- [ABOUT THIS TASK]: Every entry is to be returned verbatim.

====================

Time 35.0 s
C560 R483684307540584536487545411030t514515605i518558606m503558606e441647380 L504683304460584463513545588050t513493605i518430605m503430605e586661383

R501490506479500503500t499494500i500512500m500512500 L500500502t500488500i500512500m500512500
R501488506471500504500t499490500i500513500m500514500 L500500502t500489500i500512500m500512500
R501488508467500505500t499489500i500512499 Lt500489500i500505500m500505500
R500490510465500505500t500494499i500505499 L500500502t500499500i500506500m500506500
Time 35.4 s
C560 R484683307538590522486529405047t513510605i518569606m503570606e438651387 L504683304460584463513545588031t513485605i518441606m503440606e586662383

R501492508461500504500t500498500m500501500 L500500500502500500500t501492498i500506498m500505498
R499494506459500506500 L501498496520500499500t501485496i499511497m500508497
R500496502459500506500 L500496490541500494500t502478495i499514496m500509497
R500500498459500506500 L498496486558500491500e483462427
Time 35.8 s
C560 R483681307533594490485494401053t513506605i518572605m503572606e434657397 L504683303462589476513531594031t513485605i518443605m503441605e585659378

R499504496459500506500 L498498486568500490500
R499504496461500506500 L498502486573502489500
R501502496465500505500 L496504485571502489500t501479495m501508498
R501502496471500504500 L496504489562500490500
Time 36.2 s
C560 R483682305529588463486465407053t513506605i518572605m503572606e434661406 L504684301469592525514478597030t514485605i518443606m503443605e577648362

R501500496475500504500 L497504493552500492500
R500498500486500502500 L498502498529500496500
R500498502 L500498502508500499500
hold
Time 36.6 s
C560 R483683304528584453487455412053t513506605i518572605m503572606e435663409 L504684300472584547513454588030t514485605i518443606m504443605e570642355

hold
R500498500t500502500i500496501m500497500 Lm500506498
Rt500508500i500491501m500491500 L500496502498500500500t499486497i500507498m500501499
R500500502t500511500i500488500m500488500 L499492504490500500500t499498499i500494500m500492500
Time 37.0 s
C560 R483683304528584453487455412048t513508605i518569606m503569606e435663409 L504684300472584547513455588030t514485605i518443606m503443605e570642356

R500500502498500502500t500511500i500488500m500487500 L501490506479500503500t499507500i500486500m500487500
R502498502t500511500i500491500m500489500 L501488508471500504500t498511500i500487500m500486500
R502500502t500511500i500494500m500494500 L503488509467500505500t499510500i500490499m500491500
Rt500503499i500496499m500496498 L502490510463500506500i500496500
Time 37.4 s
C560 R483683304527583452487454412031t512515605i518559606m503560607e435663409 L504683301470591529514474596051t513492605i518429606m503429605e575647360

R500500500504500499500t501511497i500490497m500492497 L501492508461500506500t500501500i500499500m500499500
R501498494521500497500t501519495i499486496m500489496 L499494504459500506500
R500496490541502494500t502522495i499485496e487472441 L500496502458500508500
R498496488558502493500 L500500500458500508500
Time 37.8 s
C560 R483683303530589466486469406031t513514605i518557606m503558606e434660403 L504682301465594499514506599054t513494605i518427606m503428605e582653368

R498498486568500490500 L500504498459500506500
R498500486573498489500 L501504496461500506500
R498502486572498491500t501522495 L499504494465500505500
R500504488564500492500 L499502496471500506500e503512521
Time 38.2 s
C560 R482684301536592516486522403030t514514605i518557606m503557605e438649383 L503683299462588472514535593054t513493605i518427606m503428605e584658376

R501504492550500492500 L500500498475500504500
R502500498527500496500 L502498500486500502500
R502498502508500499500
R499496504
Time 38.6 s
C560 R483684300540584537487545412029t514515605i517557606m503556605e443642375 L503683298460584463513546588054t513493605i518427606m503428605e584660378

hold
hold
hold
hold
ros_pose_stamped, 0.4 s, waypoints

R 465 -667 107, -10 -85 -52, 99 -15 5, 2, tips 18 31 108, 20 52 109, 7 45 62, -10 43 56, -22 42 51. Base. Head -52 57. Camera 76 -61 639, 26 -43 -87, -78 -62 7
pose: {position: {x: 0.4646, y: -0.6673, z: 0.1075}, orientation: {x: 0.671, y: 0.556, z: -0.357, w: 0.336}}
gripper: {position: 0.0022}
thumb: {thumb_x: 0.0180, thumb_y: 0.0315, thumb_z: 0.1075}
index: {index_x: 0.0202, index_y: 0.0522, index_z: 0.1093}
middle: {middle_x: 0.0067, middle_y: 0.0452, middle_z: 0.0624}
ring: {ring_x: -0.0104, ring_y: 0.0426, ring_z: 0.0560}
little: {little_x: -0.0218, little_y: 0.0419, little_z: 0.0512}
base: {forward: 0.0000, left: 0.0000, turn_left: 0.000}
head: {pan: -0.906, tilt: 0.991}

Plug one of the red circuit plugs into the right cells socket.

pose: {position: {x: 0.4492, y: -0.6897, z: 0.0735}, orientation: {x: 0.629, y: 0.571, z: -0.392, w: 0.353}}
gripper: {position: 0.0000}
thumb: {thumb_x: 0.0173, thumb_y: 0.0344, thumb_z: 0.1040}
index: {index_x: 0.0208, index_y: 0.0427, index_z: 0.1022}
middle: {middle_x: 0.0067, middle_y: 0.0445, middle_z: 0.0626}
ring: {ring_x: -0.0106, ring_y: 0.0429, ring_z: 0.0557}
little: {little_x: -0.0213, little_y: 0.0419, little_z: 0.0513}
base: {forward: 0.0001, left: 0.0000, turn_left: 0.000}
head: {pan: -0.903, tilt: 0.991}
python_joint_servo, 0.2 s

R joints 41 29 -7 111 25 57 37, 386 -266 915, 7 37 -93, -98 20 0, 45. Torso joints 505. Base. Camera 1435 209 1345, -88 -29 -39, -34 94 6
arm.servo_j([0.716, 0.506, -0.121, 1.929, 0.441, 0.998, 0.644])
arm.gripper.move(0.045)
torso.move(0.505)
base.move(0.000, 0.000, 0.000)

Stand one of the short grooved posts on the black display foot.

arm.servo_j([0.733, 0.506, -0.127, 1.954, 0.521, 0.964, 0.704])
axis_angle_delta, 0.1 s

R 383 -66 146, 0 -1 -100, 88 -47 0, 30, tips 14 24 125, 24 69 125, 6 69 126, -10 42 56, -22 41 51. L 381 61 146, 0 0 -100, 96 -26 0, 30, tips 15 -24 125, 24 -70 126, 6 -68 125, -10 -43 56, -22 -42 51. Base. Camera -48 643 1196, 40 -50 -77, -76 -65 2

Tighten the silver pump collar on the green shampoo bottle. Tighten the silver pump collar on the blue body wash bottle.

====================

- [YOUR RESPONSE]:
Time 35.0 s
C560 R483684307540584536487545411030t514515605i518558606m503558606e441647380 L504683304460584463513545588050t513493605i518430605m503430605e586661383

R501490506479500503500t499494500i500512500m500512500 L500500502t500488500i500512500m500512500
R501488506471500504500t499490500i500513500m500514500 L500500502t500489500i500512500m500512500
R501488508467500505500t499489500i500512499 Lt500489500i500505500m500505500
R500490510465500505500t500494499i500505499 L500500502t500499500i500506500m500506500
Time 35.4 s
C560 R484683307538590522486529405047t513510605i518569606m503570606e438651387 L504683304460584463513545588031t513485605i518441606m503440606e586662383

R501492508461500504500t500498500m500501500 L500500500502500500500t501492498i500506498m500505498
R499494506459500506500 L501498496520500499500t501485496i499511497m500508497
R500496502459500506500 L500496490541500494500t502478495i499514496m500509497
R500500498459500506500 L498496486558500491500e483462427
Time 35.8 s
C560 R483681307533594490485494401053t513506605i518572605m503572606e434657397 L504683303462589476513531594031t513485605i518443605m503441605e585659378

R499504496459500506500 L498498486568500490500
R499504496461500506500 L498502486573502489500
R501502496465500505500 L496504485571502489500t501479495m501508498
R501502496471500504500 L496504489562500490500
Time 36.2 s
C560 R483682305529588463486465407053t513506605i518572605m503572606e434661406 L504684301469592525514478597030t514485605i518443606m503443605e577648362

R501500496475500504500 L497504493552500492500
R500498500486500502500 L498502498529500496500
R500498502 L500498502508500499500
hold
Time 36.6 s
C560 R483683304528584453487455412053t513506605i518572605m503572606e435663409 L504684300472584547513454588030t514485605i518443606m504443605e570642355

hold
R500498500t500502500i500496501m500497500 Lm500506498
Rt500508500i500491501m500491500 L500496502498500500500t499486497i500507498m500501499
R500500502t500511500i500488500m500488500 L499492504490500500500t499498499i500494500m500492500
Time 37.0 s
C560 R483683304528584453487455412048t513508605i518569606m503569606e435663409 L504684300472584547513455588030t514485605i518443606m503443605e570642356

R500500502498500502500t500511500i500488500m500487500 L501490506479500503500t499507500i500486500m500487500
R502498502t500511500i500491500m500489500 L501488508471500504500t498511500i500487500m500486500
R502500502t500511500i500494500m500494500 L503488509467500505500t499510500i500490499m500491500
Rt500503499i500496499m500496498 L502490510463500506500i500496500
Time 37.4 s
C560 R483683304527583452487454412031t512515605i518559606m503560607e435663409 L504683301470591529514474596051t513492605i518429606m503429605e575647360

R500500500504500499500t501511497i500490497m500492497 L501492508461500506500t500501500i500499500m500499500
R501498494521500497500t501519495i499486496m500489496 L499494504459500506500
R500496490541502494500t502522495i499485496e487472441 L500496502458500508500
R498496488558502493500 L500500500458500508500
Time 37.8 s
C560 R483683303530589466486469406031t513514605i518557606m503558606e434660403 L504682301465594499514506599054t513494605i518427606m503428605e582653368

R498498486568500490500 L500504498459500506500
R498500486573498489500 L501504496461500506500
R498502486572498491500t501522495 L499504494465500505500
R500504488564500492500 L499502496471500506500e503512521
Time 38.2 s
C560 R482684301536592516486522403030t514514605i518557606m503557605e438649383 L503683299462588472514535593054t513493605i518427606m503428605e584658376

R501504492550500492500 L500500498475500504500
R502500498527500496500 L502498500486500502500
R502498502508500499500
R499496504
Time 38.6 s
C560 R483684300540584537487545412029t514515605i517557606m503556605e443642375 L503683298460584463513546588054t513493605i518427606m503428605e584660378

hold
hold
hold
hold
ros_pose_stamped, 0.4 s, waypoints

R 465 -667 107, -10 -85 -52, 99 -15 5, 2, tips 18 31 108, 20 52 109, 7 45 62, -10 43 56, -22 42 51. Base. Head -52 57. Camera 76 -61 639, 26 -43 -87, -78 -62 7
pose: {position: {x: 0.4646, y: -0.6673, z: 0.1075}, orientation: {x: 0.671, y: 0.556, z: -0.357, w: 0.336}}
gripper: {position: 0.0022}
thumb: {thumb_x: 0.0180, thumb_y: 0.0315, thumb_z: 0.1075}
index: {index_x: 0.0202, index_y: 0.0522, index_z: 0.1093}
middle: {middle_x: 0.0067, middle_y: 0.0452, middle_z: 0.0624}
ring: {ring_x: -0.0104, ring_y: 0.0426, ring_z: 0.0560}
little: {little_x: -0.0218, little_y: 0.0419, little_z: 0.0512}
base: {forward: 0.0000, left: 0.0000, turn_left: 0.000}
head: {pan: -0.906, tilt: 0.991}

Plug one of the red circuit plugs into the right cells socket.

pose: {position: {x: 0.4492, y: -0.6897, z: 0.0735}, orientation: {x: 0.629, y: 0.571, z: -0.392, w: 0.353}}
gripper: {position: 0.0000}
thumb: {thumb_x: 0.0173, thumb_y: 0.0344, thumb_z: 0.1040}
index: {index_x: 0.0208, index_y: 0.0427, index_z: 0.1022}
middle: {middle_x: 0.0067, middle_y: 0.0445, middle_z: 0.0626}
ring: {ring_x: -0.0106, ring_y: 0.0429, ring_z: 0.0557}
little: {little_x: -0.0213, little_y: 0.0419, little_z: 0.0513}
base: {forward: 0.0001, left: 0.0000, turn_left: 0.000}
head: {pan: -0.903, tilt: 0.991}
python_joint_servo, 0.2 s

R joints 41 29 -7 111 25 57 37, 386 -266 915, 7 37 -93, -98 20 0, 45. Torso joints 505. Base. Camera 1435 209 1345, -88 -29 -39, -34 94 6
arm.servo_j([0.716, 0.506, -0.121, 1.929, 0.441, 0.998, 0.644])
arm.gripper.move(0.045)
torso.move(0.505)
base.move(0.000, 0.000, 0.000)

Stand one of the short grooved posts on the black display foot.

arm.servo_j([0.733, 0.506, -0.127, 1.954, 0.521, 0.964, 0.704])
axis_angle_delta, 0.1 s

R 383 -66 146, 0 -1 -100, 88 -47 0, 30, tips 14 24 125, 24 69 125, 6 69 126, -10 42 56, -22 41 51. L 381 61 146, 0 0 -100, 96 -26 0, 30, tips 15 -24 125, 24 -70 126, 6 -68 125, -10 -43 56, -22 -42 51. Base. Camera -48 643 1196, 40 -50 -77, -76 -65 2

Tighten the silver pump collar on the green shampoo bottle. Tighten the silver pump collar on the blue body wash bottle.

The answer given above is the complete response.